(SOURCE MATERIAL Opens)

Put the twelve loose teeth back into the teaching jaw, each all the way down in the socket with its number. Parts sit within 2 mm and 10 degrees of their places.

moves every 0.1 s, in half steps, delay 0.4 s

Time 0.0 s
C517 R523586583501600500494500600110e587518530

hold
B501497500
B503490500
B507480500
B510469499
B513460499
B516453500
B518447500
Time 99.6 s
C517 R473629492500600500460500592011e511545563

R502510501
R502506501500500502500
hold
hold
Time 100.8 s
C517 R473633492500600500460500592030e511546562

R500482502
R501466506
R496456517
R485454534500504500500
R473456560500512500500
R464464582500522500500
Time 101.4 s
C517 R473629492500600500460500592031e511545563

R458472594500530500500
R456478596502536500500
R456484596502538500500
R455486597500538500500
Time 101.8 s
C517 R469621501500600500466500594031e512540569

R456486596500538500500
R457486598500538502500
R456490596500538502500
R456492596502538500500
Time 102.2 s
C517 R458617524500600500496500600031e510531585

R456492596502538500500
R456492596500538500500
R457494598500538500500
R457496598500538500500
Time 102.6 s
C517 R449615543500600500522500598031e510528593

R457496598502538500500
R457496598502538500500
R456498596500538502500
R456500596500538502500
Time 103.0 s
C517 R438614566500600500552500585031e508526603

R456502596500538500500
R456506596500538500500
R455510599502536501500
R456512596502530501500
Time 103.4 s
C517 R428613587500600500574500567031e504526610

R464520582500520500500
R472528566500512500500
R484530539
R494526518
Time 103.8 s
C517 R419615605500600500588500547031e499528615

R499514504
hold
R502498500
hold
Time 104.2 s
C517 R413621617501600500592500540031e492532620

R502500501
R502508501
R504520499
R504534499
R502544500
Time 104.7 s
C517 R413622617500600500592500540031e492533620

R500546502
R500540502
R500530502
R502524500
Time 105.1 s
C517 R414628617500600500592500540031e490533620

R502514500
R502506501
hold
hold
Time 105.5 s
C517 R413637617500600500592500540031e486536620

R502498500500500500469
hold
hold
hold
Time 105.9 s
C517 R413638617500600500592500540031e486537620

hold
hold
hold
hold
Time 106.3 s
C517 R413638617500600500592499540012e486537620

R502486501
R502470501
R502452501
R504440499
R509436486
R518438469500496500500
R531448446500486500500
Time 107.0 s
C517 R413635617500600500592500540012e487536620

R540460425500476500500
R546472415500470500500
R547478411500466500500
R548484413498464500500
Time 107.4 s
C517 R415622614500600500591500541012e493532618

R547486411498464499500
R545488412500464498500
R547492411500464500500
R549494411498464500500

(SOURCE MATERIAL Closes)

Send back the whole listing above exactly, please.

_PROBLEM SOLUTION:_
Put the twelve loose teeth back into the teaching jaw, each all the way down in the socket with its number. Parts sit within 2 mm and 10 degrees of their places.

moves every 0.1 s, in half steps, delay 0.4 s

Time 0.0 s
C517 R523586583501600500494500600110e587518530

hold
B501497500
B503490500
B507480500
B510469499
B513460499
B516453500
B518447500
Time 99.6 s
C517 R473629492500600500460500592011e511545563

R502510501
R502506501500500502500
hold
hold
Time 100.8 s
C517 R473633492500600500460500592030e511546562

R500482502
R501466506
R496456517
R485454534500504500500
R473456560500512500500
R464464582500522500500
Time 101.4 s
C517 R473629492500600500460500592031e511545563

R458472594500530500500
R456478596502536500500
R456484596502538500500
R455486597500538500500
Time 101.8 s
C517 R469621501500600500466500594031e512540569

R456486596500538500500
R457486598500538502500
R456490596500538502500
R456492596502538500500
Time 102.2 s
C517 R458617524500600500496500600031e510531585

R456492596502538500500
R456492596500538500500
R457494598500538500500
R457496598500538500500
Time 102.6 s
C517 R449615543500600500522500598031e510528593

R457496598502538500500
R457496598502538500500
R456498596500538502500
R456500596500538502500
Time 103.0 s
C517 R438614566500600500552500585031e508526603

R456502596500538500500
R456506596500538500500
R455510599502536501500
R456512596502530501500
Time 103.4 s
C517 R428613587500600500574500567031e504526610

R464520582500520500500
R472528566500512500500
R484530539
R494526518
Time 103.8 s
C517 R419615605500600500588500547031e499528615

R499514504
hold
R502498500
hold
Time 104.2 s
C517 R413621617501600500592500540031e492532620

R502500501
R502508501
R504520499
R504534499
R502544500
Time 104.7 s
C517 R413622617500600500592500540031e492533620

R500546502
R500540502
R500530502
R502524500
Time 105.1 s
C517 R414628617500600500592500540031e490533620

R502514500
R502506501
hold
hold
Time 105.5 s
C517 R413637617500600500592500540031e486536620

R502498500500500500469
hold
hold
hold
Time 105.9 s
C517 R413638617500600500592500540031e486537620

hold
hold
hold
hold
Time 106.3 s
C517 R413638617500600500592499540012e486537620

R502486501
R502470501
R502452501
R504440499
R509436486
R518438469500496500500
R531448446500486500500
Time 107.0 s
C517 R413635617500600500592500540012e487536620

R540460425500476500500
R546472415500470500500
R547478411500466500500
R548484413498464500500
Time 107.4 s
C517 R415622614500600500591500541012e493532618

R547486411498464499500
R545488412500464498500
R547492411500464500500
R549494411498464500500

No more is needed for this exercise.